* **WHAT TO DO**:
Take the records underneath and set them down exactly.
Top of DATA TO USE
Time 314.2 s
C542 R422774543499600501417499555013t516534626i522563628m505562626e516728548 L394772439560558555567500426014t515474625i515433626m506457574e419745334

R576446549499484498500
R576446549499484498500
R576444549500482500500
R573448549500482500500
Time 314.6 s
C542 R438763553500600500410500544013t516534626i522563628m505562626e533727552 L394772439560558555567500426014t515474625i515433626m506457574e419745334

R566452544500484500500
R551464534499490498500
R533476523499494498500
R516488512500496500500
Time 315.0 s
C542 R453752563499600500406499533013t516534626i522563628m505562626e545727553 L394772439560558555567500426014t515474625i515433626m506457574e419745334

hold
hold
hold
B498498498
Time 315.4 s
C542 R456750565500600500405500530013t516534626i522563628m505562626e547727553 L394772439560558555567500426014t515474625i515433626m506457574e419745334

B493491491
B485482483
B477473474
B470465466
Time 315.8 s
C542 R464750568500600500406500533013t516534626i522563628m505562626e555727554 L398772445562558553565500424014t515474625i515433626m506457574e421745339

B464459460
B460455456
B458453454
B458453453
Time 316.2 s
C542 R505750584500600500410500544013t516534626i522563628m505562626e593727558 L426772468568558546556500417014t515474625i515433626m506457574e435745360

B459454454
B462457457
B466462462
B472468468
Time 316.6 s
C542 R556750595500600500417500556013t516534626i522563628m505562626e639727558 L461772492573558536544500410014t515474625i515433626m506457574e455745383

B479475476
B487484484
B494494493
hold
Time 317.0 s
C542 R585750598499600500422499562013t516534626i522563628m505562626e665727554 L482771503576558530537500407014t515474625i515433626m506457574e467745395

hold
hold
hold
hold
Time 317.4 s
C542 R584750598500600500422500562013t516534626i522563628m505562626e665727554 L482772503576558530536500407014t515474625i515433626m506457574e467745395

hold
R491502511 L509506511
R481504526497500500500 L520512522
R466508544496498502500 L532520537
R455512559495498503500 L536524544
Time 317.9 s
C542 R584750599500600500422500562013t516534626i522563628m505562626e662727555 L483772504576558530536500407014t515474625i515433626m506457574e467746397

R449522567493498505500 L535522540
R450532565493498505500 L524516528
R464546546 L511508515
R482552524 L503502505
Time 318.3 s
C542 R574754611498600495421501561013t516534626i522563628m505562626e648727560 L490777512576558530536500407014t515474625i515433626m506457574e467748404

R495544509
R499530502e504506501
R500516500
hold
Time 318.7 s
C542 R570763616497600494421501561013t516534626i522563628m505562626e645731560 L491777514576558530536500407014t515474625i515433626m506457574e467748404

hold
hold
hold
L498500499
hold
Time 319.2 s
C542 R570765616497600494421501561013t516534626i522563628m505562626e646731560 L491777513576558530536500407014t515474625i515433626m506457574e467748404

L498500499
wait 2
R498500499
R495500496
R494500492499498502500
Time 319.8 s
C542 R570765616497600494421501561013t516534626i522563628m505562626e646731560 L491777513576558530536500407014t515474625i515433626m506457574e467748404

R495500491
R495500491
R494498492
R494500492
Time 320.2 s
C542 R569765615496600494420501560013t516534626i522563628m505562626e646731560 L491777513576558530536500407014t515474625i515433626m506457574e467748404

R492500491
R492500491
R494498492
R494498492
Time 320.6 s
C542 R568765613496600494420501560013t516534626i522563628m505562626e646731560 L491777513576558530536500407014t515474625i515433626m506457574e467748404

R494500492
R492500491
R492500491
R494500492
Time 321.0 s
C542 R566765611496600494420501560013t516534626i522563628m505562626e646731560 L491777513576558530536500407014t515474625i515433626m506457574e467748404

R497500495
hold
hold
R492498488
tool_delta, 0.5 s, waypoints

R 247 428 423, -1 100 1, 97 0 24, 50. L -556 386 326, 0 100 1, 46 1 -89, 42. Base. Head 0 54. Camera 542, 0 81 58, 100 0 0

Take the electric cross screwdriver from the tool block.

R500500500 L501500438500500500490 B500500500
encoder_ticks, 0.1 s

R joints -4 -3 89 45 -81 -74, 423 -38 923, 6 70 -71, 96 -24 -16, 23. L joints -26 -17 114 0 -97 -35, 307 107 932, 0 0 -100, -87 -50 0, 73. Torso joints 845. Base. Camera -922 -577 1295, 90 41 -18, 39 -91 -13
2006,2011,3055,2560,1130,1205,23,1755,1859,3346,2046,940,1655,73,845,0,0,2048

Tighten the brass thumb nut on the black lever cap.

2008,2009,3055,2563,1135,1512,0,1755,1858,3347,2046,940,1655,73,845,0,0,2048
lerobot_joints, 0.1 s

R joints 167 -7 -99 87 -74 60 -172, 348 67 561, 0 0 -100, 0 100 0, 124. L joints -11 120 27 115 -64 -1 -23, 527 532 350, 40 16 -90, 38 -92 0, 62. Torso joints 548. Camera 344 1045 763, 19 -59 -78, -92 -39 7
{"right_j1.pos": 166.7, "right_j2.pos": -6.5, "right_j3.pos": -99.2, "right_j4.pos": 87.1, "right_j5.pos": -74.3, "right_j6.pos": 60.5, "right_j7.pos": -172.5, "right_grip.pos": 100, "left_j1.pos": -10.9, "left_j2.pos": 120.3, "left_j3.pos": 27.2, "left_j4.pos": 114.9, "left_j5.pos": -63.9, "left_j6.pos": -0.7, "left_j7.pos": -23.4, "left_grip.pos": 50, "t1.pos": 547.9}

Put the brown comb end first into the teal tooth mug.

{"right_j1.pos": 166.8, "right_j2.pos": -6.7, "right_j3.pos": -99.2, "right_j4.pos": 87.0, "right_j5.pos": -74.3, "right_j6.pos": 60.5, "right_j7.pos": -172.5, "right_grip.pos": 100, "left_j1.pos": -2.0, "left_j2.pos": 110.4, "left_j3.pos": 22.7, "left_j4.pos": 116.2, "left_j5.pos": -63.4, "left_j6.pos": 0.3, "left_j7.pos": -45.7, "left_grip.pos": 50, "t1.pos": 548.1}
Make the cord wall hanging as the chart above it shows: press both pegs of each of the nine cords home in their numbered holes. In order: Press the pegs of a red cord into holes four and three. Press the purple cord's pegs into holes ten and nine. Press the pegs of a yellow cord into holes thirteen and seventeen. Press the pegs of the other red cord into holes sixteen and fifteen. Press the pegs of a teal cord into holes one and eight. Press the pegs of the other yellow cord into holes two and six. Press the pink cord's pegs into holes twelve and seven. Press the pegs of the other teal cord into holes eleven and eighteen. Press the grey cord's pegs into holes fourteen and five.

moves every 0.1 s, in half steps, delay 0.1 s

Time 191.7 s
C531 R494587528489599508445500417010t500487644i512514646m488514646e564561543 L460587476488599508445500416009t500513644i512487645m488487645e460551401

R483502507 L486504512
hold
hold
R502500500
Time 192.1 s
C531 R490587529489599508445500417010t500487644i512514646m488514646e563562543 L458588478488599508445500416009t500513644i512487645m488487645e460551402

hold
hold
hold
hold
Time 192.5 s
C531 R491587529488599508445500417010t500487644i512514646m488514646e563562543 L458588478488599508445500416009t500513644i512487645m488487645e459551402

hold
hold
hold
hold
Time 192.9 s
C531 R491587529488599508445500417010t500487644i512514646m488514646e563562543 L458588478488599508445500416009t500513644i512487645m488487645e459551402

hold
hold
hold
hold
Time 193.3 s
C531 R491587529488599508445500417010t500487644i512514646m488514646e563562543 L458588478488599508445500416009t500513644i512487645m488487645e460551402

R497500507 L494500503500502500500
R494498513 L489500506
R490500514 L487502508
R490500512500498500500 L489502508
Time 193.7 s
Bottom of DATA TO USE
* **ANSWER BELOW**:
Time 314.2 s
C542 R422774543499600501417499555013t516534626i522563628m505562626e516728548 L394772439560558555567500426014t515474625i515433626m506457574e419745334

R576446549499484498500
R576446549499484498500
R576444549500482500500
R573448549500482500500
Time 314.6 s
C542 R438763553500600500410500544013t516534626i522563628m505562626e533727552 L394772439560558555567500426014t515474625i515433626m506457574e419745334

R566452544500484500500
R551464534499490498500
R533476523499494498500
R516488512500496500500
Time 315.0 s
C542 R453752563499600500406499533013t516534626i522563628m505562626e545727553 L394772439560558555567500426014t515474625i515433626m506457574e419745334

hold
hold
hold
B498498498
Time 315.4 s
C542 R456750565500600500405500530013t516534626i522563628m505562626e547727553 L394772439560558555567500426014t515474625i515433626m506457574e419745334

B493491491
B485482483
B477473474
B470465466
Time 315.8 s
C542 R464750568500600500406500533013t516534626i522563628m505562626e555727554 L398772445562558553565500424014t515474625i515433626m506457574e421745339

B464459460
B460455456
B458453454
B458453453
Time 316.2 s
C542 R505750584500600500410500544013t516534626i522563628m505562626e593727558 L426772468568558546556500417014t515474625i515433626m506457574e435745360

B459454454
B462457457
B466462462
B472468468
Time 316.6 s
C542 R556750595500600500417500556013t516534626i522563628m505562626e639727558 L461772492573558536544500410014t515474625i515433626m506457574e455745383

B479475476
B487484484
B494494493
hold
Time 317.0 s
C542 R585750598499600500422499562013t516534626i522563628m505562626e665727554 L482771503576558530537500407014t515474625i515433626m506457574e467745395

hold
hold
hold
hold
Time 317.4 s
C542 R584750598500600500422500562013t516534626i522563628m505562626e665727554 L482772503576558530536500407014t515474625i515433626m506457574e467745395

hold
R491502511 L509506511
R481504526497500500500 L520512522
R466508544496498502500 L532520537
R455512559495498503500 L536524544
Time 317.9 s
C542 R584750599500600500422500562013t516534626i522563628m505562626e662727555 L483772504576558530536500407014t515474625i515433626m506457574e467746397

R449522567493498505500 L535522540
R450532565493498505500 L524516528
R464546546 L511508515
R482552524 L503502505
Time 318.3 s
C542 R574754611498600495421501561013t516534626i522563628m505562626e648727560 L490777512576558530536500407014t515474625i515433626m506457574e467748404

R495544509
R499530502e504506501
R500516500
hold
Time 318.7 s
C542 R570763616497600494421501561013t516534626i522563628m505562626e645731560 L491777514576558530536500407014t515474625i515433626m506457574e467748404

hold
hold
hold
L498500499
hold
Time 319.2 s
C542 R570765616497600494421501561013t516534626i522563628m505562626e646731560 L491777513576558530536500407014t515474625i515433626m506457574e467748404

L498500499
wait 2
R498500499
R495500496
R494500492499498502500
Time 319.8 s
C542 R570765616497600494421501561013t516534626i522563628m505562626e646731560 L491777513576558530536500407014t515474625i515433626m506457574e467748404

R495500491
R495500491
R494498492
R494500492
Time 320.2 s
C542 R569765615496600494420501560013t516534626i522563628m505562626e646731560 L491777513576558530536500407014t515474625i515433626m506457574e467748404

R492500491
R492500491
R494498492
R494498492
Time 320.6 s
C542 R568765613496600494420501560013t516534626i522563628m505562626e646731560 L491777513576558530536500407014t515474625i515433626m506457574e467748404

R494500492
R492500491
R492500491
R494500492
Time 321.0 s
C542 R566765611496600494420501560013t516534626i522563628m505562626e646731560 L491777513576558530536500407014t515474625i515433626m506457574e467748404

R497500495
hold
hold
R492498488
tool_delta, 0.5 s, waypoints

R 247 428 423, -1 100 1, 97 0 24, 50. L -556 386 326, 0 100 1, 46 1 -89, 42. Base. Head 0 54. Camera 542, 0 81 58, 100 0 0

Take the electric cross screwdriver from the tool block.

R500500500 L501500438500500500490 B500500500
encoder_ticks, 0.1 s

R joints -4 -3 89 45 -81 -74, 423 -38 923, 6 70 -71, 96 -24 -16, 23. L joints -26 -17 114 0 -97 -35, 307 107 932, 0 0 -100, -87 -50 0, 73. Torso joints 845. Base. Camera -922 -577 1295, 90 41 -18, 39 -91 -13
2006,2011,3055,2560,1130,1205,23,1755,1859,3346,2046,940,1655,73,845,0,0,2048

Tighten the brass thumb nut on the black lever cap.

2008,2009,3055,2563,1135,1512,0,1755,1858,3347,2046,940,1655,73,845,0,0,2048
lerobot_joints, 0.1 s

R joints 167 -7 -99 87 -74 60 -172, 348 67 561, 0 0 -100, 0 100 0, 124. L joints -11 120 27 115 -64 -1 -23, 527 532 350, 40 16 -90, 38 -92 0, 62. Torso joints 548. Camera 344 1045 763, 19 -59 -78, -92 -39 7
{"right_j1.pos": 166.7, "right_j2.pos": -6.5, "right_j3.pos": -99.2, "right_j4.pos": 87.1, "right_j5.pos": -74.3, "right_j6.pos": 60.5, "right_j7.pos": -172.5, "right_grip.pos": 100, "left_j1.pos": -10.9, "left_j2.pos": 120.3, "left_j3.pos": 27.2, "left_j4.pos": 114.9, "left_j5.pos": -63.9, "left_j6.pos": -0.7, "left_j7.pos": -23.4, "left_grip.pos": 50, "t1.pos": 547.9}

Put the brown comb end first into the teal tooth mug.

{"right_j1.pos": 166.8, "right_j2.pos": -6.7, "right_j3.pos": -99.2, "right_j4.pos": 87.0, "right_j5.pos": -74.3, "right_j6.pos": 60.5, "right_j7.pos": -172.5, "right_grip.pos": 100, "left_j1.pos": -2.0, "left_j2.pos": 110.4, "left_j3.pos": 22.7, "left_j4.pos": 116.2, "left_j5.pos": -63.4, "left_j6.pos": 0.3, "left_j7.pos": -45.7, "left_grip.pos": 50, "t1.pos": 548.1}
Make the cord wall hanging as the chart above it shows: press both pegs of each of the nine cords home in their numbered holes. In order: Press the pegs of a red cord into holes four and three. Press the purple cord's pegs into holes ten and nine. Press the pegs of a yellow cord into holes thirteen and seventeen. Press the pegs of the other red cord into holes sixteen and fifteen. Press the pegs of a teal cord into holes one and eight. Press the pegs of the other yellow cord into holes two and six. Press the pink cord's pegs into holes twelve and seven. Press the pegs of the other teal cord into holes eleven and eighteen. Press the grey cord's pegs into holes fourteen and five.

moves every 0.1 s, in half steps, delay 0.1 s

Time 191.7 s
C531 R494587528489599508445500417010t500487644i512514646m488514646e564561543 L460587476488599508445500416009t500513644i512487645m488487645e460551401

R483502507 L486504512
hold
hold
R502500500
Time 192.1 s
C531 R490587529489599508445500417010t500487644i512514646m488514646e563562543 L458588478488599508445500416009t500513644i512487645m488487645e460551402

hold
hold
hold
hold
Time 192.5 s
C531 R491587529488599508445500417010t500487644i512514646m488514646e563562543 L458588478488599508445500416009t500513644i512487645m488487645e459551402

hold
hold
hold
hold
Time 192.9 s
C531 R491587529488599508445500417010t500487644i512514646m488514646e563562543 L458588478488599508445500416009t500513644i512487645m488487645e459551402

hold
hold
hold
hold
Time 193.3 s
C531 R491587529488599508445500417010t500487644i512514646m488514646e563562543 L458588478488599508445500416009t500513644i512487645m488487645e460551402

R497500507 L494500503500502500500
R494498513 L489500506
R490500514 L487502508
R490500512500498500500 L489502508
Time 193.7 s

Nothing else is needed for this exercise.